Why Did Ekso Bionics Plunge 31.35%? Revenue Drops 58%

Generated by AI AgentAinvest Pre-Market Radar
Tuesday, Jul 29, 2025 5:31 am ET1min read
Aime RobotAime Summary

- Ekso Bionics' stock plunged 31.35% pre-market as Q2 revenue fell 58% to $2.1M, driven by delayed Enterprise Health sales.

- Despite the decline, Personal Health revenue rose over 50% H1 2025, boosted by AI-powered rehabilitation initiatives.

- The stock dropped 6.02% intraday but gained 7.05% post-market, reflecting mixed investor reactions to results and strategic shifts.

On July 29, 2025,

experienced a significant drop of 31.35% in pre-market trading, reflecting a substantial decline in investor confidence.

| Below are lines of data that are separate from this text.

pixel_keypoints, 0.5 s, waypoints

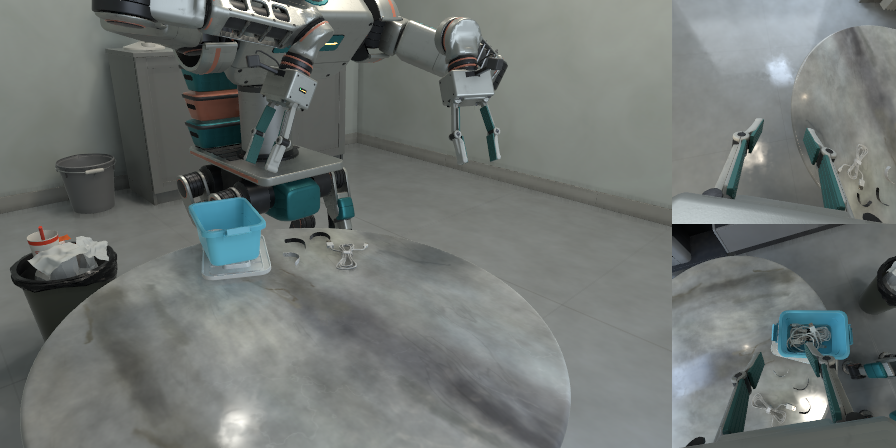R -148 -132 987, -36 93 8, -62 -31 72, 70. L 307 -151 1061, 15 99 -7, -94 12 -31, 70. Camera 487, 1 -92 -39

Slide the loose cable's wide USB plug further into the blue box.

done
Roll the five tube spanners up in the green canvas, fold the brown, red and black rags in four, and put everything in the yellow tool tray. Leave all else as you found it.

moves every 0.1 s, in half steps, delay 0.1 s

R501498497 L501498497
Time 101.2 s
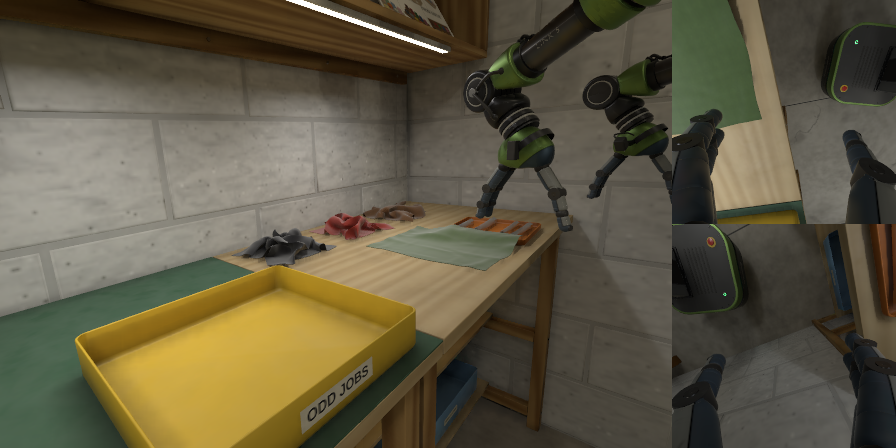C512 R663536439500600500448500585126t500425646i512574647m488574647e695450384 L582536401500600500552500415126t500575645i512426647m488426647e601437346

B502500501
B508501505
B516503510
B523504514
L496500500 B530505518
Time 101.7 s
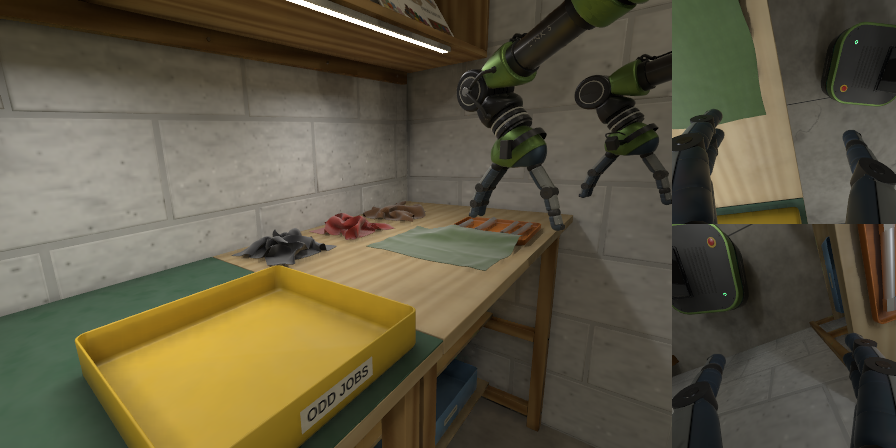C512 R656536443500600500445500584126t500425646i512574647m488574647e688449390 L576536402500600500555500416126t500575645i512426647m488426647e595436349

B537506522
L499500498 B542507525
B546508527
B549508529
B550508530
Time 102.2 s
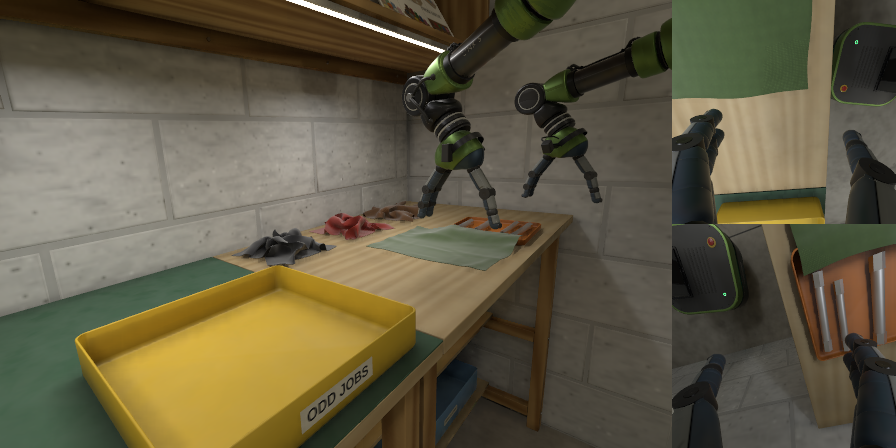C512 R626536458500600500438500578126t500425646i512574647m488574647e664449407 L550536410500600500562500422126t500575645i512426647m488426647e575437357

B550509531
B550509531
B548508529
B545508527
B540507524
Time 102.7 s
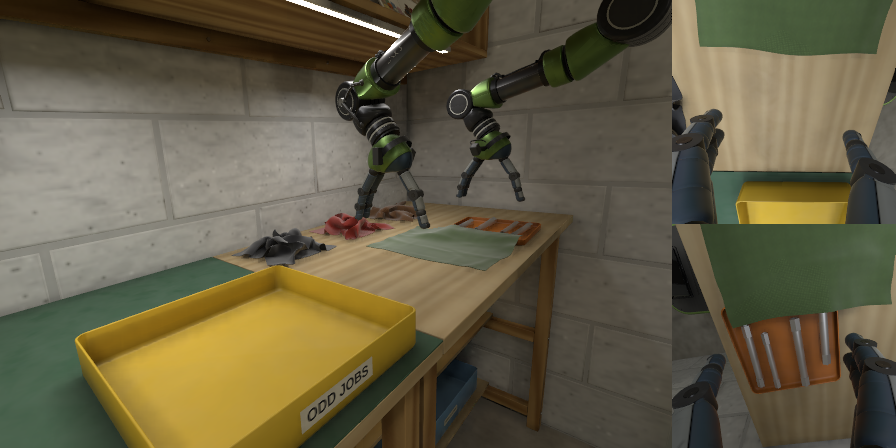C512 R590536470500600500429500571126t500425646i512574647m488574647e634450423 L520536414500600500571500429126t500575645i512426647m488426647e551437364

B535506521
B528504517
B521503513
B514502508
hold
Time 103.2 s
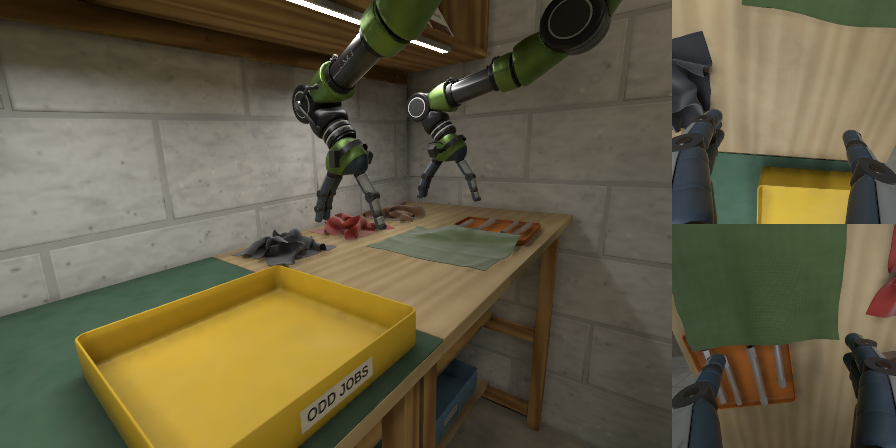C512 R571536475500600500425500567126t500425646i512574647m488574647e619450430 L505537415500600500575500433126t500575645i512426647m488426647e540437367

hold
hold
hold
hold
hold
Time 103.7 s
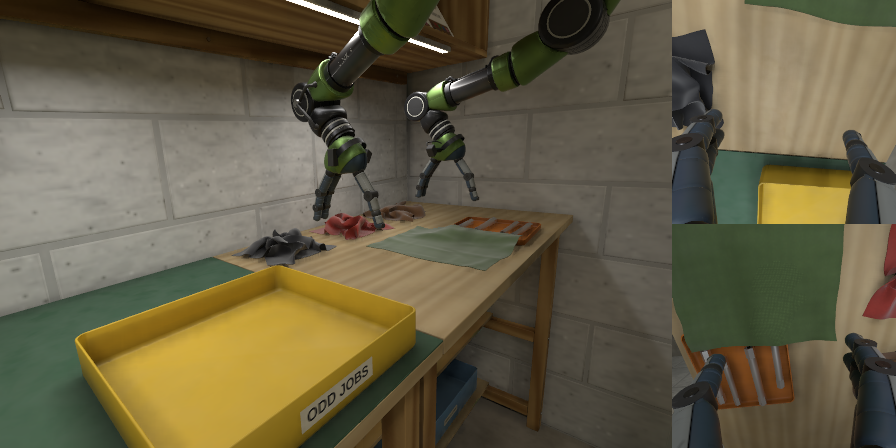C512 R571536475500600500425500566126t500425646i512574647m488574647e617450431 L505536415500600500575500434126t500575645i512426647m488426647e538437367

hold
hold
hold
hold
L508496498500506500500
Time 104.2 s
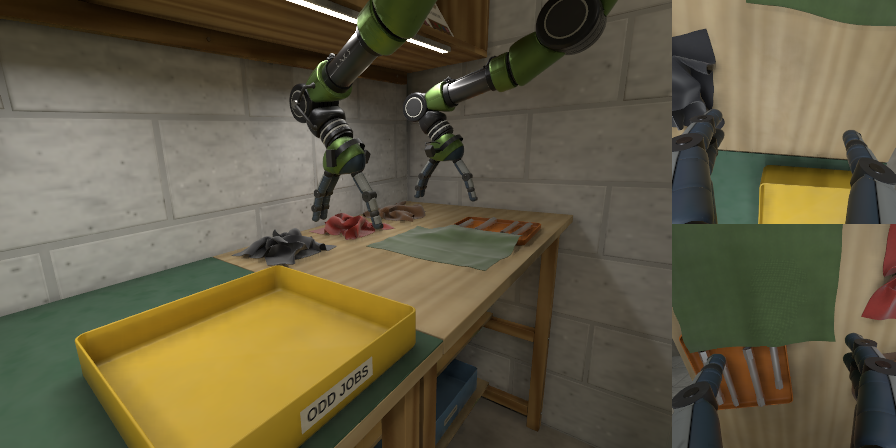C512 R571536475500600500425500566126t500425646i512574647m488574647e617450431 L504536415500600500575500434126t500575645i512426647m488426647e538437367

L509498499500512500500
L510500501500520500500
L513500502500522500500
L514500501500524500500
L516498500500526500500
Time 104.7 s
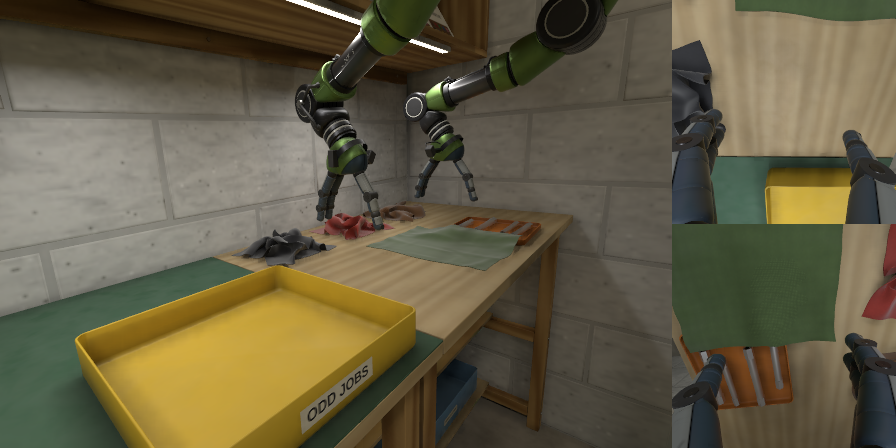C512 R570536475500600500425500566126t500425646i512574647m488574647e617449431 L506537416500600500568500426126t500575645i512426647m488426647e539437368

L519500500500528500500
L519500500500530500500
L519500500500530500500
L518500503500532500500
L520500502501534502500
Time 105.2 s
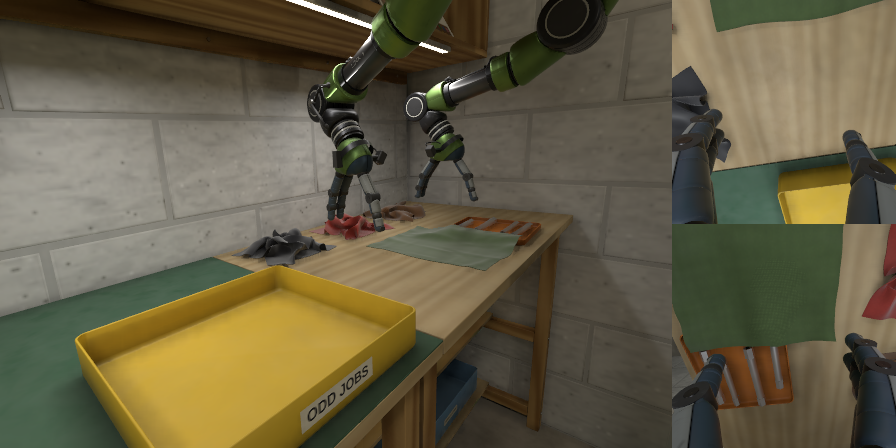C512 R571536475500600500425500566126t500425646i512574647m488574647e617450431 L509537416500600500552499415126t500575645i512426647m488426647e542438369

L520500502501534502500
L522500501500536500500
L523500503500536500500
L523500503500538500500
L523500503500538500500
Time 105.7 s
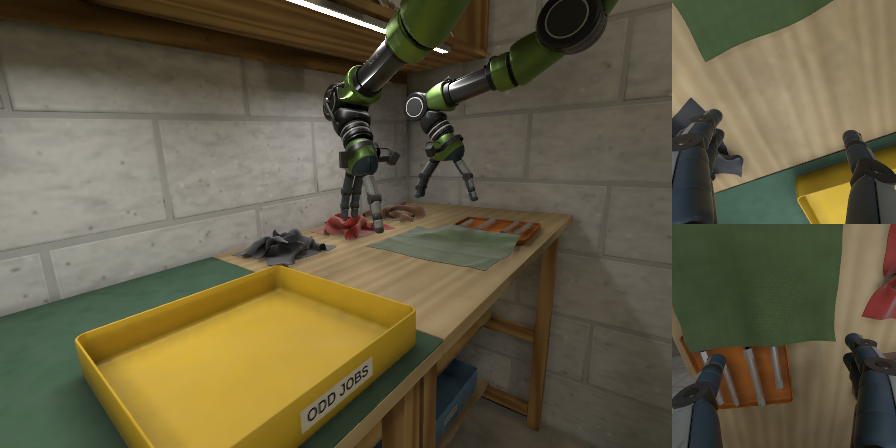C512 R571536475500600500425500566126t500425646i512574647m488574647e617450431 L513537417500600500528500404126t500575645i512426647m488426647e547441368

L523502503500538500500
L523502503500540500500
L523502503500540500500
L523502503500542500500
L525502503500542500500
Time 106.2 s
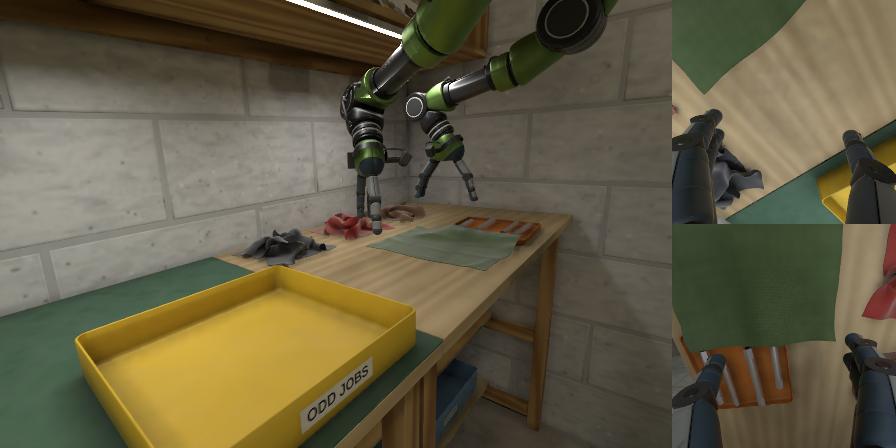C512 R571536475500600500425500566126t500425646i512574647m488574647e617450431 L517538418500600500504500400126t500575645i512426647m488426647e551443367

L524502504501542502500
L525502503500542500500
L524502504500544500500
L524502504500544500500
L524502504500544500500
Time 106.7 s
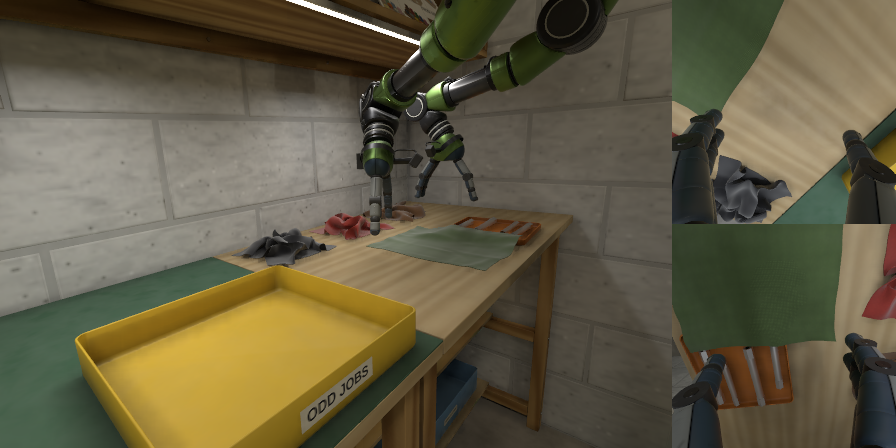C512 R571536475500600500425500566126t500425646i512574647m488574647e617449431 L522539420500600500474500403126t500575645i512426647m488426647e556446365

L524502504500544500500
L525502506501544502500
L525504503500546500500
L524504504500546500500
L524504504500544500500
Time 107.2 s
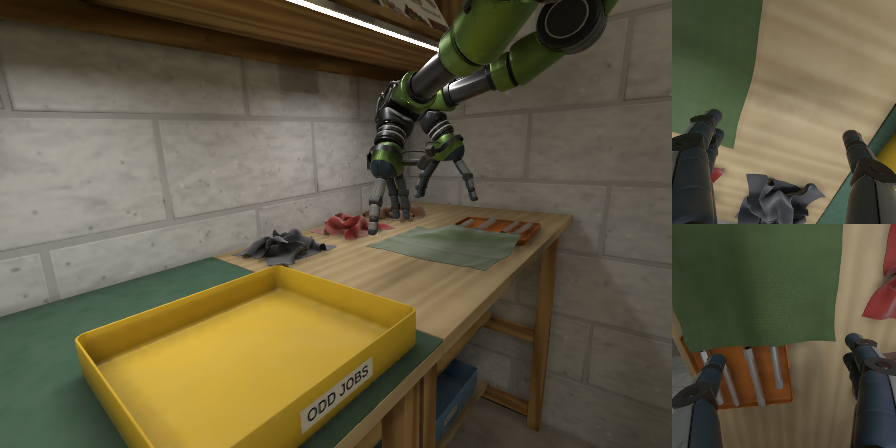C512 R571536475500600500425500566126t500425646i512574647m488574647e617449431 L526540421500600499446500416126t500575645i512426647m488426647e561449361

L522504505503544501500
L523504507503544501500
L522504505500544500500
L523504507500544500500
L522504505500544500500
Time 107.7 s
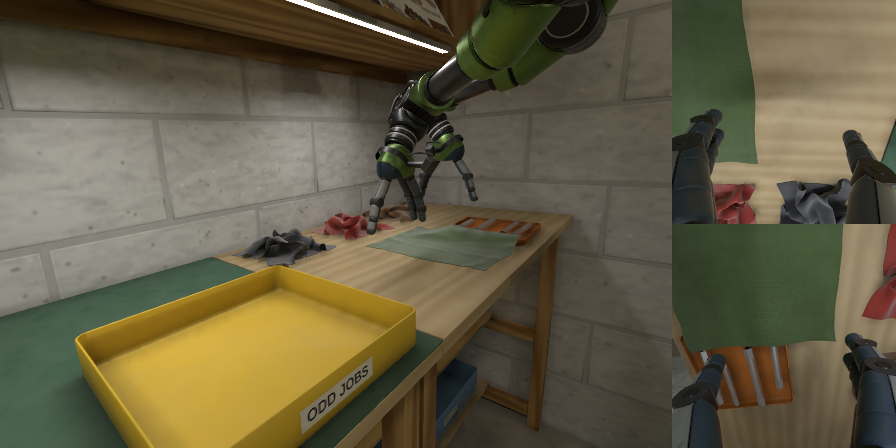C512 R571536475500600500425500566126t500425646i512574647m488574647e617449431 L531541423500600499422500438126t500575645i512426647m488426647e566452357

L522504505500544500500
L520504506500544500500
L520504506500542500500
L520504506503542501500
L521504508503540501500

Ekso Bionics reported a significant decline in revenue for the second quarter of 2025, falling to $2.1 million from $5.0 million in the same period of 2024. This represents a 58% year-over-year decrease, primarily attributed to delays in multi-device Enterprise Health sales. The company's earnings per share loss for the quarter was $(1.24), which was narrower than expected.

Despite the overall revenue decline, Ekso Bionics saw growth in its Personal Health product revenues, which increased by more than 50% for the first half of 2025. This growth was driven by the company's AI-powered rehabilitation push, which has been a key focus area for Ekso Bionics.

The company's stock saw a 6.02% decline during the day, followed by a 7.05% rise in aftermarket trading, indicating a mixed reaction from investors to the financial results and the company's strategic initiatives.